A survey of American literature from the middle of the nineteenth century to the present. This course examines changes in literary culture over time, tracing currents in the literature and the culture it reflects from the emergence of an industrialized society to the segmentation of twentieth-century society. Among the authors studied are Twain, James, Chopin, Frost, Eliot, Moore, Hemingway, Faulkner, Miller, Baldwin, and Plath. Instructor: Krieg.

  ENG 270 Expository Writing

A course in advanced composition, with emphasis on reasoning and organization, and with special attention to principles of style. Part of the course will consist of discussion of student work, as well as the study of trends of thought and the literary techniques of published essayists. Prerequisites: ENG 103. Instructor: O'Brien.

  ENG 275 Introduction to Creative Writing

An introduction to the writing of poetry, fiction, creative nonfiction, and drama, with approximately equal time spent on each genre. Students will study the forms and techniques used by successful writers as models for their own work and will read and critique the writing of other students in a workshop format. Prerequisites: ENG 103. Instructor: O'Brien.

  GOG 101 Introduction to Geography

This course explores the discipline of geography from the dual perspective of the natural and social sciences. Through an examination of key concepts, tools, and methodologies of both physical and human geography, students will be encouraged to develop an understanding of the interaction of human factors such as population, culture and economic or political organization with the physical environment. Instructor: Brown.

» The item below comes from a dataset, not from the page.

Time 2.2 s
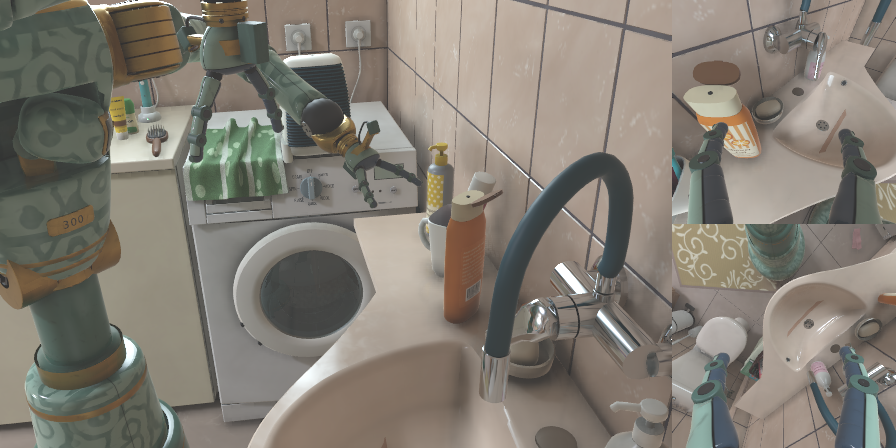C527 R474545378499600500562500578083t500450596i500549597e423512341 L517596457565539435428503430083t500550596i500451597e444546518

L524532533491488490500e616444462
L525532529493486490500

  HES 251 Introduction to Nutrition

This is an introductory nutrition class covering the major nutrients (carbohydrates, lipids, proteins, vitamins, minerals, and water) and their role in energy balance, weight management, the digestive process, and overall health. Students will learn the basics of healthy eating through the life cycle along with the basic nutritional science concepts of metabolism and digestion. Students will also learn about 123 nutrition misinformation, fad diets, and food politics. This course will give students the fundamental knowledge they will need to make informed decisions about foods. Instructor: Gowin.

  SOC 111 Introduction to Sociology

This course provides an introduction to the theories and methods used by sociologists to understand society. It explores topics ranging from culture to social institutions, including education, the economy, and government. It also examines how social identities, such as race, class, and gender affect people's lives and life chances. Counts toward the Tier II, Human Behavior and Social Institutions context. Instructor: Fein.